Dementsprechend fordern wir die Stadt Leipzig auf, analog zur Selbstbindung und
Vorbildrolle der Bundesregierung, Nachhaltigkeit konkret in eigenen Bereichen
der Leipziger Verwaltungspraxis umzusetzen[2]. Daraus folgt, dass nicht nur
ökonomische sondern auch soziale und ökologische Aspekte bei der Verwendung bzw.
Vergabe von städtischen Haushaltsmitteln in den Mittelpunkt zu stellen sind.
Dieser Antrag stellt die Forderung, Nachhaltigkeitskriterien bei der Bewertung,
Förderung, Akquise und Durchführung von Großveranstaltungen stärker zu beachten,
als dies in der entsprechenden, am 08.02.2017 von der Ratsversammlung
beschlossenen Vorlage[3] geschehen ist. Zwar werden auf der strategischen Ebene
des Beschlussvorschlags der Stadt Leipzig soziale und ökologische Faktoren
ansatzweise aufgenommen, indem Großveranstaltungen die Ziele des Integrierten
Stadtentwicklungskonzeptes (INSEK) befördern sollen, jedoch bleibt eine genaue
Berücksichtigung der sozialen und ökologischen Dimension auf operationaler
Ebenen weitestgehend aus.
Der Fokus auf die wirtschaftliche Dimension ist dabei unbedingt um die soziale
und ökologische Dimension zu ergänzen. Denn Großveranstaltungen liefern
außerordentliche Potenziale, zum Schutz der Umwelt beizutragen, die lokale
Wertschöpfung auch im produzierenden Gewerbe zu fördern, die Lebensqualität
durch soziale Aktionspläne während den Veranstaltungen zu steigern, die
Attraktivität der Anbieterstrukturen für Veranstaltungen zu erhöhen und die
Öffentlichkeit für nachhaltige Entwicklung zu sensibilisieren.

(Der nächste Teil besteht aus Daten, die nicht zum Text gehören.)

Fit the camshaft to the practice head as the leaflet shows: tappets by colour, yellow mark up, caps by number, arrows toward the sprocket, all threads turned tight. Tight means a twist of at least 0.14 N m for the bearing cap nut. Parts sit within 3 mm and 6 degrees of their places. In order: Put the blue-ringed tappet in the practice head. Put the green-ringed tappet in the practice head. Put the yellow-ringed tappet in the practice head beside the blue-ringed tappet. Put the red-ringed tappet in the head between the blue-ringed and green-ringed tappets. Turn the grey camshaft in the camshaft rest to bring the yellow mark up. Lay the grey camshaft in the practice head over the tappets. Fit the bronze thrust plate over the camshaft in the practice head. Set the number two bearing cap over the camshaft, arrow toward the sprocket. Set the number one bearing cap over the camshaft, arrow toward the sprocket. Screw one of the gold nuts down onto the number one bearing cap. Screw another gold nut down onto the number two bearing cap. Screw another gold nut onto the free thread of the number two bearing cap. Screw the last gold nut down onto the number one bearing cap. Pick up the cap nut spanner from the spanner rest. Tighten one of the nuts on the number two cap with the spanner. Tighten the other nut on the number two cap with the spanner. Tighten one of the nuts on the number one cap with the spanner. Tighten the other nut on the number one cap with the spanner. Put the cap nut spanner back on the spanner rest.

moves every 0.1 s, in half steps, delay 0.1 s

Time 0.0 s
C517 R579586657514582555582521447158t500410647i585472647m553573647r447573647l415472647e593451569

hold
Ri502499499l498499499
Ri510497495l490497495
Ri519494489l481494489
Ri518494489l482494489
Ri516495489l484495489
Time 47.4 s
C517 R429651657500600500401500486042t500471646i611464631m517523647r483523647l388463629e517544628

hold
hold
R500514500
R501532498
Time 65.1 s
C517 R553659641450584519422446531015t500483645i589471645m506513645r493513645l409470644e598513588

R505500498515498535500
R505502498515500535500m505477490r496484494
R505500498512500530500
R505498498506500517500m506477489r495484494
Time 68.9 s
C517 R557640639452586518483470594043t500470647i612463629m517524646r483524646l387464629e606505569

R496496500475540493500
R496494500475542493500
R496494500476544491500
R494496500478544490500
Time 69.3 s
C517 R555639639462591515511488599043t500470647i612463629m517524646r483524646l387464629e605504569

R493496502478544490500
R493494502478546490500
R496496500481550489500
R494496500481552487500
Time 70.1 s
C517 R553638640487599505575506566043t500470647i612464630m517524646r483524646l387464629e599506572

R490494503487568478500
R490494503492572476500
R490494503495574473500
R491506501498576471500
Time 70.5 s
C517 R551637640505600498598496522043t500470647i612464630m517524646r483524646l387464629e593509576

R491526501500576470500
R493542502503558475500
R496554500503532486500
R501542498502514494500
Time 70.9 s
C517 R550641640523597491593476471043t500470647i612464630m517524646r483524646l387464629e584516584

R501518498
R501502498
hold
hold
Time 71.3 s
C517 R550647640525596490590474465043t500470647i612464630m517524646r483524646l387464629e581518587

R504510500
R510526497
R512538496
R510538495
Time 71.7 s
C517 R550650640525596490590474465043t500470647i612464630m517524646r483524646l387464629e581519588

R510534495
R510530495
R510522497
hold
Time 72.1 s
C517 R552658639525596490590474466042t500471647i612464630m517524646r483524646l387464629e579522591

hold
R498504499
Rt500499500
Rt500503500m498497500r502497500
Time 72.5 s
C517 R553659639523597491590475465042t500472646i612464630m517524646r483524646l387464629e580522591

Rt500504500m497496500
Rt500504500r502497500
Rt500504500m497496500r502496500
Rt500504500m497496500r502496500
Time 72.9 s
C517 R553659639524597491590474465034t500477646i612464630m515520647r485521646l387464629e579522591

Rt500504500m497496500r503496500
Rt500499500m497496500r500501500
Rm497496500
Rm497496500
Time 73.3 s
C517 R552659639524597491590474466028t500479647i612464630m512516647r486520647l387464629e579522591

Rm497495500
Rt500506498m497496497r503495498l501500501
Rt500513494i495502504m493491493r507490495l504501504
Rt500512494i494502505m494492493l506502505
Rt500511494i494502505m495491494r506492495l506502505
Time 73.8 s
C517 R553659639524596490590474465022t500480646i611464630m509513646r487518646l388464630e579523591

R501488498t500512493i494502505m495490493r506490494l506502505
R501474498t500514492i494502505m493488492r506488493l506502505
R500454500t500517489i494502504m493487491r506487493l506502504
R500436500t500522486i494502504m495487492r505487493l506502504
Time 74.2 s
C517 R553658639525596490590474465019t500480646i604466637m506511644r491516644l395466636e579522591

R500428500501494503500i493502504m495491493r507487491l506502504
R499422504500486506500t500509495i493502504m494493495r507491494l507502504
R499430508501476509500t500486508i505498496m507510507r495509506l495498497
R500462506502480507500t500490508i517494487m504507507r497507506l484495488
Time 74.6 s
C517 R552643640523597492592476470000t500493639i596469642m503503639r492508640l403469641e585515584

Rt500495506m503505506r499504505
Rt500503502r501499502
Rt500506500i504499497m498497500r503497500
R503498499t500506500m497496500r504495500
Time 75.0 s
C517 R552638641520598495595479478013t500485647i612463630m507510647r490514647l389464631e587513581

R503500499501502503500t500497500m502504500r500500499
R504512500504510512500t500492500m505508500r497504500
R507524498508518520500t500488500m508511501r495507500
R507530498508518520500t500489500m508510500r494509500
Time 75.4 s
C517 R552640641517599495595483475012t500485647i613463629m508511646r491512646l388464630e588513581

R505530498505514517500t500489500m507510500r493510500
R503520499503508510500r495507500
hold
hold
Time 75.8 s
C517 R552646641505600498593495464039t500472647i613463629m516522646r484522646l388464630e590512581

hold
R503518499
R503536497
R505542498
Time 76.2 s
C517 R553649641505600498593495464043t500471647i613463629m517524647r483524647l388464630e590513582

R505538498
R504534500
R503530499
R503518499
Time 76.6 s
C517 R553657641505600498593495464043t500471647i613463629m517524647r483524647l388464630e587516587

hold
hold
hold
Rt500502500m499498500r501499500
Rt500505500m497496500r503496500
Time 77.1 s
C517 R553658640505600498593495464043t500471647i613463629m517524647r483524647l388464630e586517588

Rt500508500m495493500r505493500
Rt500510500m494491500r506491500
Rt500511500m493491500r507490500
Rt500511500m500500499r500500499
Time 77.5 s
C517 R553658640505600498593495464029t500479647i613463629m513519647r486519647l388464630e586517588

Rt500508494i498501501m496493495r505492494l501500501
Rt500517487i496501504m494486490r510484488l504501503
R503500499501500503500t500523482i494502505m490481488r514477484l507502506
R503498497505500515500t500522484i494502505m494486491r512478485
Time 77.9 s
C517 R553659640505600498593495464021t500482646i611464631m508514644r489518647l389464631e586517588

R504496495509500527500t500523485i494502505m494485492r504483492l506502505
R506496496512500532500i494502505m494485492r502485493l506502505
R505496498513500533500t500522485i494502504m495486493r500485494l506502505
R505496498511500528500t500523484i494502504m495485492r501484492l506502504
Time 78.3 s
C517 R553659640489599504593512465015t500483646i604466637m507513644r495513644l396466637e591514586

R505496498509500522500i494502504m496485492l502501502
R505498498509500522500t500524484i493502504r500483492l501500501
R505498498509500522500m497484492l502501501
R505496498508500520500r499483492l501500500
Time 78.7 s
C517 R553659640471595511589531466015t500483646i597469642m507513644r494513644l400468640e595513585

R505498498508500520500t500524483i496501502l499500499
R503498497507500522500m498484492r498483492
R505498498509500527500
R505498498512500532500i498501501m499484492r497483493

Das Ziel dieses Antrags ist es, fehlende rechtlich-politische Rahmenbedingungen
zur Reduzierung negativer externer Effekte[4] durch angemessene
Selbstverpflichtung der Stadt Leipzig zu ersetzen. Der betreffende Beschluss
(VI-DS-093446) soll wie folgt überarbeitet und ergänzt werden[5]:
1. Analyse des positiven Einflusses von nachhaltigen Großveranstaltungen
Der positive Einfluss bzw. die Wertschöpfungspotenziale von
nachhaltigkeitsorientiert ausgerichteten Großveranstaltungen sollen auf die
Erreichung der im INSEK formulierten strategischen Ziele der Kommunalpolitik
geprüft werden. Dabei soll die Stadt Leipzig auch auf die inhaltlichen
Handlungsschwerpunkte[6] des INSEK eingehen. Darüber hinaus soll die Stadt
Leipzig prüfen, wie Großveranstaltungen auch im Bereich Bildung für nachhaltige
Entwicklung (BNE)[7] eingesetzt werden können.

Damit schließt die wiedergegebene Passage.